Disclaimer: If I owned this Remus wouldn't be suffering . . . on second thought . . . knowing me, he just might
Meant to Live
Remus Lupin contemplates the loss of his friends and the few things he holds onto in his life in this songfic.
Remus lay there in his mostly empty room at 13 Grimmauld Place, staring at red wallpaper. The room was empty of everything but the bed, which he was on, the dresser with a mirror on top, non-magical, the armoire, which didn't have any of Remus' things in it as he had nothing good enough to need that, and his currently empty trunks which were leaning up against the overfilled bookcases. The room was, very much, as empty as he felt.
He didn't feel like breathing, and yet he did, he didn't feel like eating, yet he had. Somehow, he didn't care whether or not he lived or died. It mattered very little to him except that it might inconvenience someone else. He really had nothing left to live for. He was unable to get a job because of his Lycanthropy--the best he'd ever had was a temporary act of charity from Dumbledore. And his condition had lost him that. So soon he was going to life among his own kind to aid in the war. He would have to face this terrifying new world and it would have to be alone. All of his friends were dead. The Marauders were no more; just the one final, faithful Marauder remained. It didn't seem right.

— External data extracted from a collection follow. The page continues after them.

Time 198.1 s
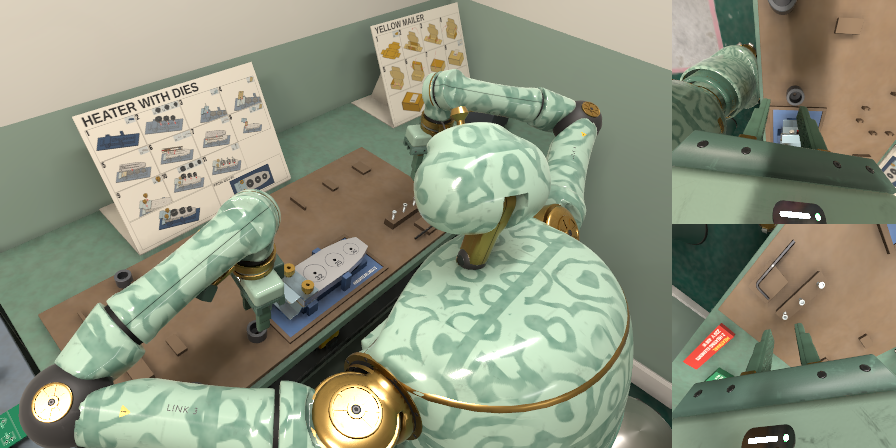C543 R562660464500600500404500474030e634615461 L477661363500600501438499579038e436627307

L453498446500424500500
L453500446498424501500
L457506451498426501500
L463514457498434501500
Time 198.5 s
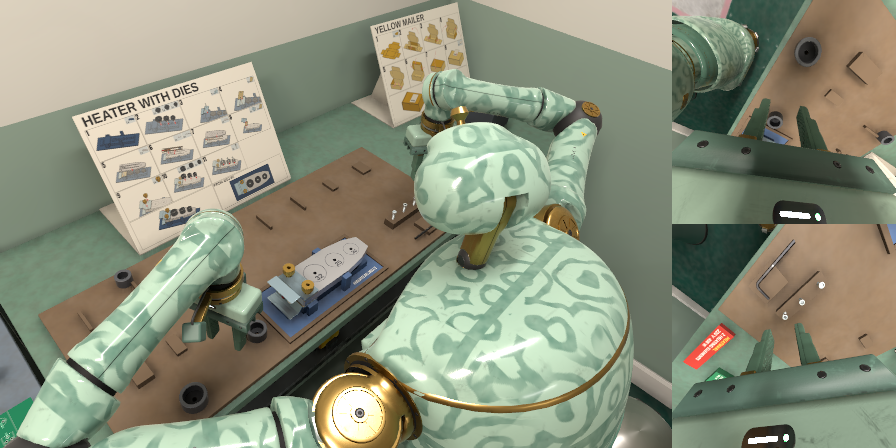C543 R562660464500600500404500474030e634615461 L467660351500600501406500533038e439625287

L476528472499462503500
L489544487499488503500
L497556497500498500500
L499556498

Fumbling his confidence and wondering why the word has passed him.
Hoping that he's bent for than arguments and failed attempts to fly.
We were meant to live for so much more. Have we lost ourselves?
Somewhere we live inside.
To think, he glared up at the ceiling, that and one time we were all so young and foolish. James wanted to be an auror, Sirius too and Peter? Peter had ever been the young and impressionable one.
What had changed to make him cold enough to hand deliver his best friend to Voldermort? It would have been easier just to say that Peter had always stuck with those who he thought would come out on top. It would be easier to say that Peter had always been a vile person but that wasn't the truth.
At one time Peter had been good, geeky, but good. He used to be the group's loyal lackey and soon enough he had become like a little brother to them all. But their little brother had betrayed them. He had helped to destroy everything the marauders had been about. Everything. He wondered what had driven quiet little Peter to such extremes. The Peter he knew was dead. There was no trace of him left in that thing which served Voldermort so effectively.
Maybe in his delirium after his best friend's death his mind was clouded and his perception was biased but that thing no longer deserved to live. It had caused too much pain. What was presiding most predominately in Remus' mind, however, was his own suffering. He was a broken man without reason to care for anything. So why, he asked himself, do I keep on breathing?
Dreaming about providence and whether mice and men have second tries.
Maybe we've been living with our eyes half open. Maybe we're bent and
broken.
We were meant to live for much more. Have we lost ourselves? Somewhere
we live inside.
Because, he answered himself, if I give up the Marauders really will be lost. He was the last one standing and he had to live because Sirius and James had had their lives taken from them.
We want more that this world's got to offer. We want more than the
wars of our fathers.
And everything inside screams for second life.
We were meant to live.
We were meant to live.
NOTE: Most of this was written in the advanced state of delirium which I sometimes drift into. All the same, I like it. I think it accurately
describes J.K's plot line. I should probably give it a face-lift, though.